Great Hunt in Big Blackfoot Valley Wilds
Snipehunter Adds Mouthorgan To Candle
Forestry School Men Have a Great Hunt in Big Blackfoot Valley Wilds
John (Oliver D.) Layton, president, organizer and membership of the Society for the Inculcation of Religious Aspiration Upon Snipes, returned yesterday from the Blackfoot, where he conducted a thorough survey of the conditions of religion among the snipes of that great country. The survey so impressed the observer that he has organized a society for the improvement of the situation. The Blackfoot snipes, he declares, are unresponsive to any save materialistic appeals.
In President Layton’s opinion, missionaries should be sent to the benighted wilds. He himself feels unfitted for such service, but will follow his pioneers and reap the harvest they are to sow.
For Layton is a snipe-hunter. Where their morality is higher snipes are powerless against his wiles. But the Blackfoot snipes, being below standard, foiled the trapper.
Why, they hid in the Blackfoot woods and laughed, literally jeered, while Layton sat in the darkness for more than an hour and with skill which those who know him say is truly inimitable played “Nearer My God to Thee,” on his harmonica, tune and instrument to which more enlightened snipes have been surprisingly susceptible.
Snipes of Montana must be educated into more lively appreciation of such music, Layton thinks. The men of Europe have been led into battle by similar strains; why, then, should not snipes follow a sweet harmonica to destruction in a sack? It is argued.

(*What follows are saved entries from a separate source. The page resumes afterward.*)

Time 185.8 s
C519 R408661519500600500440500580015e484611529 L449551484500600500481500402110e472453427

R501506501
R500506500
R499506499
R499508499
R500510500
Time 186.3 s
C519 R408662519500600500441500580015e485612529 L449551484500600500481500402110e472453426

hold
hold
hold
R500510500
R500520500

That this end may be achieved, Layton will open the membership rolls of his society today.
The other participants in the University of Montana foresters’ field trip returned with Layton yesterday noon. The circumstances which aroused Layton to organizing zeal provoked rude mirth in them. They were still howling with glee when they reached the campus.
Layton, they say, went wild with enthusiasm when one of the party suggested that last Saturday night be spent in the woods at hunting snipes. Daniel Boone was a busher beside him, Layton proclaimed. He wanted to bet that he could bag more snipes in an hour than the others of the party could trap in a week. To all objections he offered similar arguments until the others were induced to let him hold the sack, a duty of greatest importance, Layton was warned.

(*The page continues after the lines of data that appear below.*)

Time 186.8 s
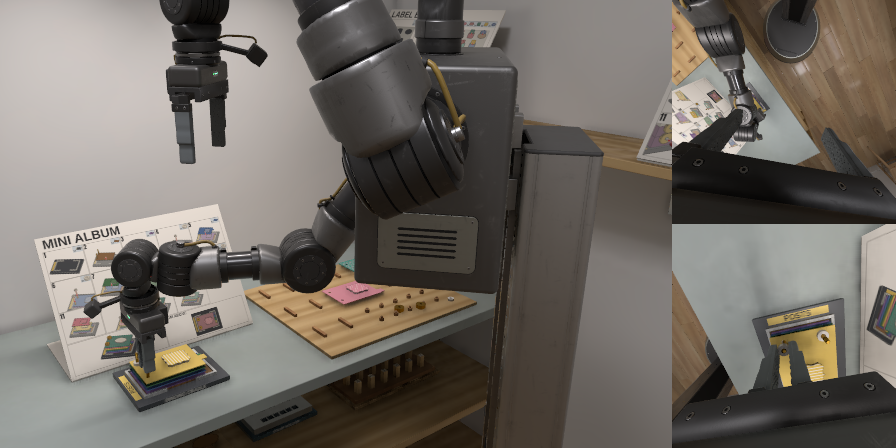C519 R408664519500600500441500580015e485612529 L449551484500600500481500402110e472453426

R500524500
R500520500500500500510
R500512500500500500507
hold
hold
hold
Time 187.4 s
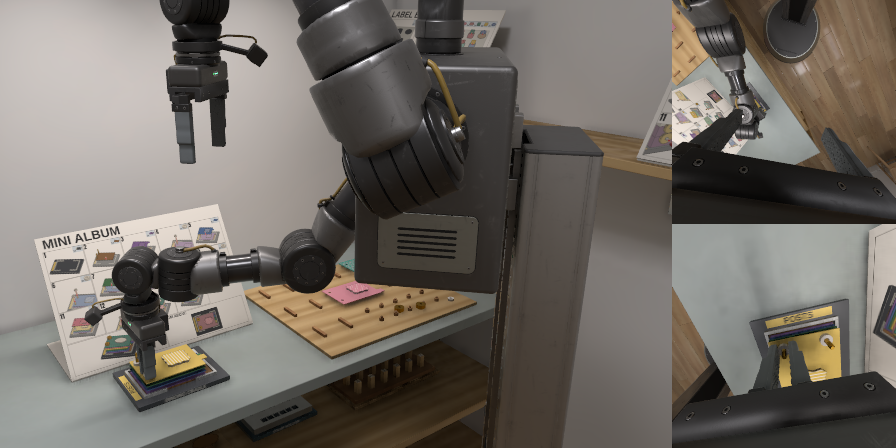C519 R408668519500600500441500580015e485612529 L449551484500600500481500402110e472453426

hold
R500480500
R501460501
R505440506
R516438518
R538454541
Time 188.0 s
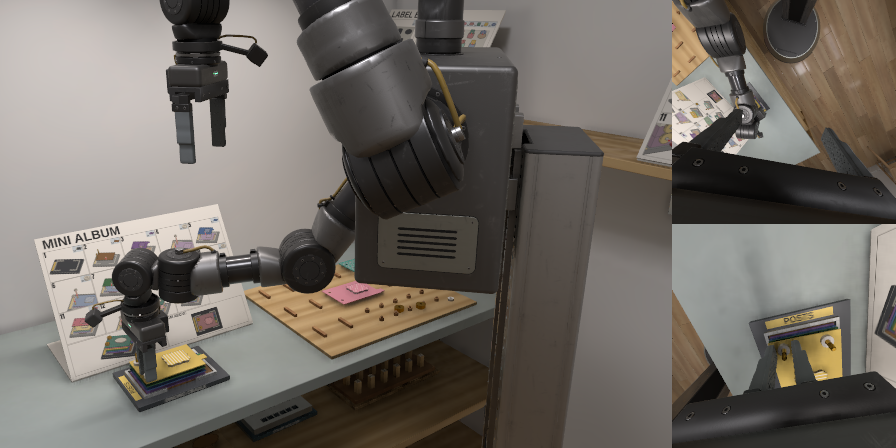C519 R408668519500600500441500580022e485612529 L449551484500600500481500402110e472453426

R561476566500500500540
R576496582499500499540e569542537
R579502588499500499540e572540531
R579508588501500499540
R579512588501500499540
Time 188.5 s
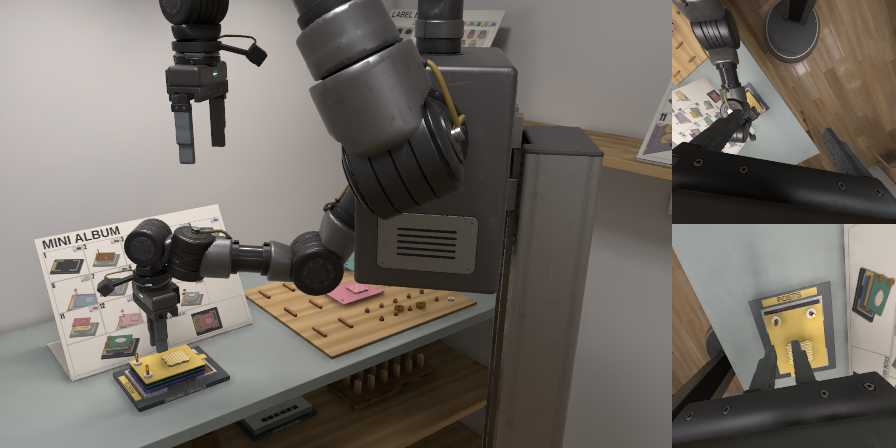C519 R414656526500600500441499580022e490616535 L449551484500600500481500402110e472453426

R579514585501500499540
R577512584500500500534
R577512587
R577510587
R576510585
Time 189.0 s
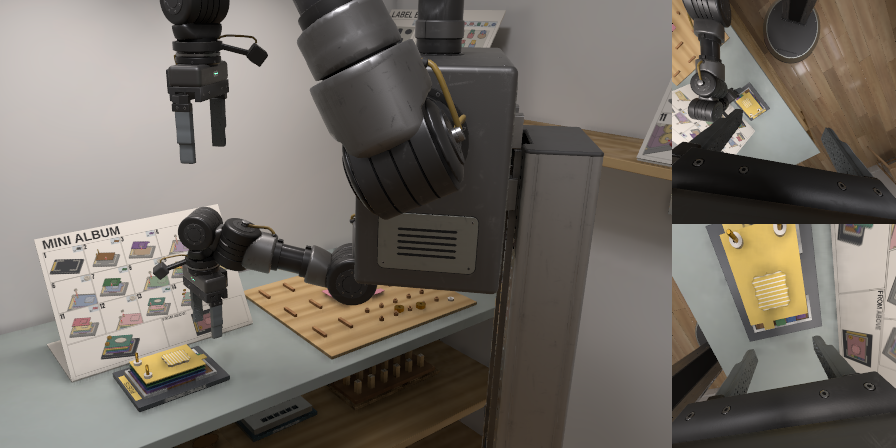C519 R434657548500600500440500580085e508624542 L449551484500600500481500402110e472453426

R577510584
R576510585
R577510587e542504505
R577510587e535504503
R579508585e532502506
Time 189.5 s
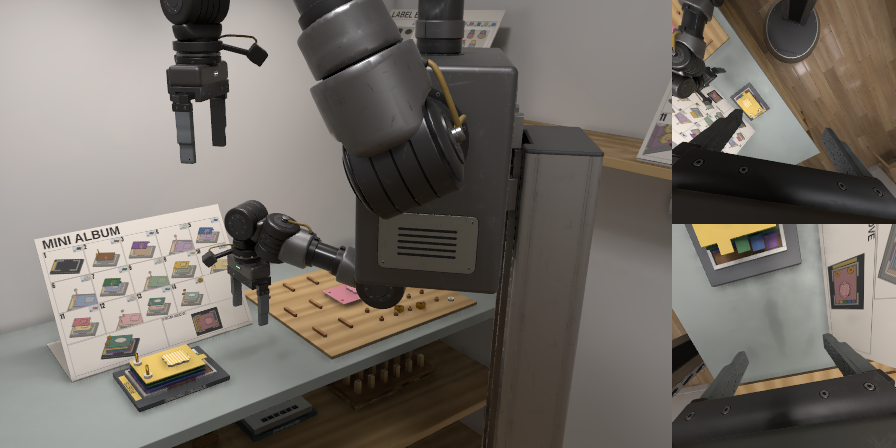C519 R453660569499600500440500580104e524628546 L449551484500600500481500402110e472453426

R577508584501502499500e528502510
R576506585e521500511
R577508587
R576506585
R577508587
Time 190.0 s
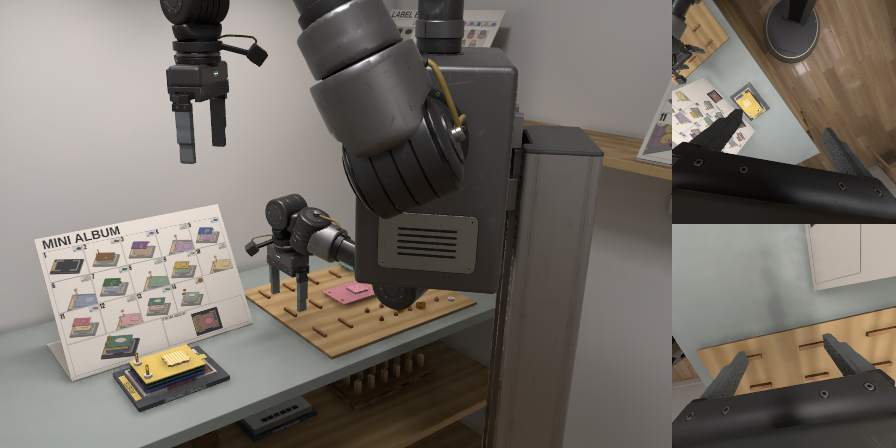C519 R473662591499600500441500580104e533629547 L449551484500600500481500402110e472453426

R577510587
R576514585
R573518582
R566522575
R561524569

Layton laughed at the warning and grabbed the sack.
Five miles from camp in a lonesome gully the hunters established sack and sacker. A candle was lit and placed in the bagger’s hand as a lure to the foolish snipe. To this attraction, music, charmer of savage beasts, was added, when Layton bragged that he could make a mouth-harp talk.
The game was simple, the beaters explained. Frightened from their lairs by the noise of the prowlers, the snipe would rush into the open air. The light of the candle and the soulful strains of the harmonica would attract them from the dark as ball games lure students from afternoon laboratories. Intoxicated by glare and harmony, the snipes would reel helplessly into the bag, where taps from a club would make provender of them.
Layton gulped in this valuable information, propped up the sack, put the candle in front of it and began “Nearer My God to Thee” on his harmonica.
Thus his companions left him as they started out to do the beating. And beating is what they did, too – straight for camp.
At midnight Layton had not come home. The campers became alarmed and started out in search of him. Just outside the camp they met him, wallowing helplessly beside the river bank, sack and club and mouth-harp gone and not a snipe in sight.
Religious instruction for the snipes would remedy matters, Layton says, though disinterested hearers of his tale have vainly urged that missionary work among animals nearer home would be more effective.
The above story appeared in The Daily Missoulian on May 6, 1915.